The background to the overhaul of the pensions industry, which has come to be known as pension freedoms, was the perception the market for retirement was not working properly.
That is according to Peter Bradshaw, national accounts director at Selectapension.
At the same time, annuities were not looked on quite as favourably as they once had been.
He recalls by the time then-chancellor George Osborne made his Budget announcement about removing the need for every retiree to buy an annuity, the annuities market was seen to represent poor value.
“If you went back 20 years ago, an annuity was quite a good thing to have,” he remembers.
So what had changed in that time?
Fiona Tait, technical director at Intelligent Pensions, explains: “For a number of well documented reasons, the income available from annuities was falling and people were being put off pension saving by the fact that they couldn’t access their money without taking all of their income at once.
“Income drawdown was introduced in 1995 to address this problem. However, due to the associated investment risks the majority of retirees were still likely to end up with an annuity.”

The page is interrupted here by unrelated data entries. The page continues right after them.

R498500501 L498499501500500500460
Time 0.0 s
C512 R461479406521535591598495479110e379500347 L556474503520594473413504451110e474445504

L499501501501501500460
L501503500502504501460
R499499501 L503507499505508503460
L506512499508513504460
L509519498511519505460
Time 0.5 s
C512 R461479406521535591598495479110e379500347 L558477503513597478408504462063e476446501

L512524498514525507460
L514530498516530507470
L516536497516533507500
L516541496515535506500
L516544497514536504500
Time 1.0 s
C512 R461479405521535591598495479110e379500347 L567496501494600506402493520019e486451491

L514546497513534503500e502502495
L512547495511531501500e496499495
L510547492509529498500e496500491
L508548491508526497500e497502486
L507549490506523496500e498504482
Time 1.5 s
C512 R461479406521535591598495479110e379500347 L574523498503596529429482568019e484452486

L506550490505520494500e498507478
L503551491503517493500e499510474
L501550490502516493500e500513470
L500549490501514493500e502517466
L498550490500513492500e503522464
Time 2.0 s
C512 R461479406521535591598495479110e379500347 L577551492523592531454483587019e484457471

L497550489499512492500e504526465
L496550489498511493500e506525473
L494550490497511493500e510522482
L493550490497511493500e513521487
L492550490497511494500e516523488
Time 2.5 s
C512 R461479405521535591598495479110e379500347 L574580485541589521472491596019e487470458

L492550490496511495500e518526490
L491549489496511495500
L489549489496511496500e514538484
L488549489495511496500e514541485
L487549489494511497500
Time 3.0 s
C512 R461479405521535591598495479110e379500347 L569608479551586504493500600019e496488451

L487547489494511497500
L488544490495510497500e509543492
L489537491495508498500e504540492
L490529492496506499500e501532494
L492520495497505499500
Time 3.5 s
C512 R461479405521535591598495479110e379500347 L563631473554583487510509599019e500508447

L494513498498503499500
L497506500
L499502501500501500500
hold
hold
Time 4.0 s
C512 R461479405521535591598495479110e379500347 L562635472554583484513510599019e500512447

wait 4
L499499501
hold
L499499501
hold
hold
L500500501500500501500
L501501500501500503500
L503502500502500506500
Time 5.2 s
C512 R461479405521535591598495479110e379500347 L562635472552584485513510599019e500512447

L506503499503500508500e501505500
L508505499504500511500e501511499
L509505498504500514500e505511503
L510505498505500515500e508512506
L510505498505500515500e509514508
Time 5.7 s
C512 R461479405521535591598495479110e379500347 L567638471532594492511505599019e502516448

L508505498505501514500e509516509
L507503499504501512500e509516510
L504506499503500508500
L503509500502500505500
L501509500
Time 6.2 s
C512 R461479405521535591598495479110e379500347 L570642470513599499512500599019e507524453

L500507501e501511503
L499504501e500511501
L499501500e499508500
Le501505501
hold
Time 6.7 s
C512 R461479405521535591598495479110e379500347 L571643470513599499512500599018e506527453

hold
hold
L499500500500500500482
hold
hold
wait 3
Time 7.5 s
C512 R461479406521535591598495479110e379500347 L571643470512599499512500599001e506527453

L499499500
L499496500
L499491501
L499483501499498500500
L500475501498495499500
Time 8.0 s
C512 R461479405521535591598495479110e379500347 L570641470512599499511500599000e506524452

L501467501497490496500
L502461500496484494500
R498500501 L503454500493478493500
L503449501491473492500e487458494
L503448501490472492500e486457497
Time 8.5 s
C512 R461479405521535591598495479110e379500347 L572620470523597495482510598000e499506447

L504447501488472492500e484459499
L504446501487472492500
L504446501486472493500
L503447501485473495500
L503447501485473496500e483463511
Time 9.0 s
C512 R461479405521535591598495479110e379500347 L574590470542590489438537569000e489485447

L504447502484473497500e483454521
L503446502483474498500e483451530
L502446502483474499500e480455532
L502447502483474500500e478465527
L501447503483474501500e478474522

Bernadette Lewis, financial planning manager at Scottish Widows, recalls: “Before the reforms, alternatives to annuity purchase included capped drawdown, or flexible drawdown for those with secure pension income of at least £20,000 a year (reduced to £12,000 a year for new declarations from 27 March 2014)."
"But these forms of drawdown weren’t generally suitable for the majority with relatively low levels of DC pension savings. That left annuities as the possibly unsatisfactory solution for those with too much to qualify for a trivial commutation lump sum, but too little to fund a worthwhile retirement income."
Gareth James, head of technical resources at AJ Bell, agrees the purchase of an annuity had become the norm.
“For most, the retirement saving landscape used to involve building up a pension until they hit their 65th birthday and then handing over their pension pot to an insurance company to provide an annuity for life,” he says.
“A fall in the income available from annuities in the years before the freedoms had tarnished their image, with the belief that they were the only option available to savers and offered poor value for money.”
Prior to April 2015 when the concept of pension freedoms was introduced, all those with pension pots under a certain size were “frozen out” of the drawdown market, recalls Neil Adams, pensions and investments expert at Drewberry.
While those with pension pots sizeable enough for drawdown were still required to purchase an annuity at the age of 75, he notes.
The retirement market appeared to be inflexible and wanted everyone, regardless of circumstance and wealth, to conform to the annuity model.